Selectors have four basic methods as shown in the following table −

Sr.No Method & Description
1

extract()

It returns a unicode string along with the selected data.

2

re()

It returns a list of unicode strings, extracted when the regular expression was given as argument.

3

xpath()

It returns a list of selectors, which represents the nodes selected by the xpath expression given as an argument.

4

css()

It returns a list of selectors, which represents the nodes selected by the CSS expression given as an argument.

Using Selectors in the Shell

To demonstrate the selectors with the built-in Scrapy shell, you need to have IPython installed in your system. The important thing here is, the URLs should be included within the quotes while running Scrapy; otherwise the URLs with '&' characters won't work. You can start a shell by using the following command in the project's top level directory −

scrapy shell "http://www.dmoz.org/Computers/Programming/Languages/Python/Books/"

A shell will look like the following −

[ ... Scrapy log here ... ]

2014-01-23 17:11:42-0400 [scrapy] DEBUG: Crawled (200) 
<GET http://www.dmoz.org/Computers/Programming/Languages/Python/Books/>(referer: None)
[s] Available Scrapy objects:
[s]   crawler    <scrapy.crawler.Crawler object at 0x3636b50>
[s]   item       {}
[s]   request    <GET http://www.dmoz.org/Computers/Programming/Languages/Python/Books/>
[s]   response   <200 http://www.dmoz.org/Computers/Programming/Languages/Python/Books/>
[s]   settings   <scrapy.settings.Settings object at 0x3fadc50>
[s]   spider     <Spider 'default' at 0x3cebf50>
[s] Useful shortcuts:
[s]   shelp()           Shell help (print this help)
[s]   fetch(req_or_url) Fetch request (or URL) and update local objects
[s]   view(response)    View response in a browser

In [1]:

When shell loads, you can access the body or header by using response.body and response.header respectively. Similarly, you can run queries on the response using response.selector.xpath() or response.selector.css().

For instance −

In [1]: response.xpath('//title')
Out[1]: [<Selector xpath = '//title' data = u'<title>My Book - Scrapy'>]
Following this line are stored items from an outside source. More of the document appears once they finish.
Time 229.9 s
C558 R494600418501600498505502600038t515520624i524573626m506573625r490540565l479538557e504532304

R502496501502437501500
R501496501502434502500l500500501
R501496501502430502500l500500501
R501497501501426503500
In [2]: response.xpath('//title').extract()
Out[2]: [u'<title>My Book - Scrapy: Index: Chapters</title>']

In [3]: response.xpath('//title/text()')
Out[3]: [<Selector xpath = '//title/text()' data = u'My Book - Scrapy: Index:'>]

In [4]: response.xpath('//title/text()').extract()
Out[4]: [u'My Book - Scrapy: Index: Chapters']
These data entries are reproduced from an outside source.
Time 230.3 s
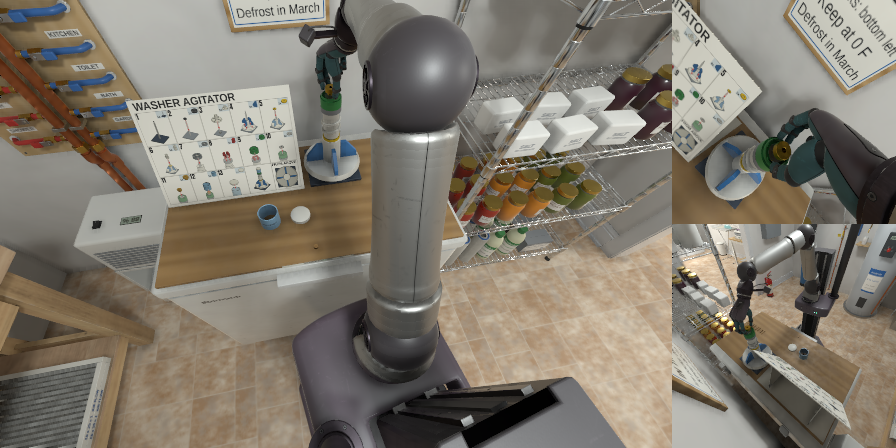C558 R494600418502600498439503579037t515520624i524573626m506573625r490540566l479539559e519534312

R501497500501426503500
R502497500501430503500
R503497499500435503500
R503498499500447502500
In [5]: response.xpath('//title/text()').re('(\w+):')
Out[5]: [u'Scrapy', u'Index', u'Chapters']

Extracting the Data

To extract data from a normal HTML site, we have to inspect the source code of the site to get XPaths. After inspecting, you can see that the data will be in the ul tag. Select the elements within li tag.

The following lines of code shows extraction of different types of data −

For selecting data within li tag −

response.xpath('//ul/li')

For selecting descriptions −

response.xpath('//ul/li/text()').extract()

For selecting site titles −

response.xpath('//ul/li/a/text()').extract()

For selecting site links −

response.xpath('//ul/li/a/@href').extract()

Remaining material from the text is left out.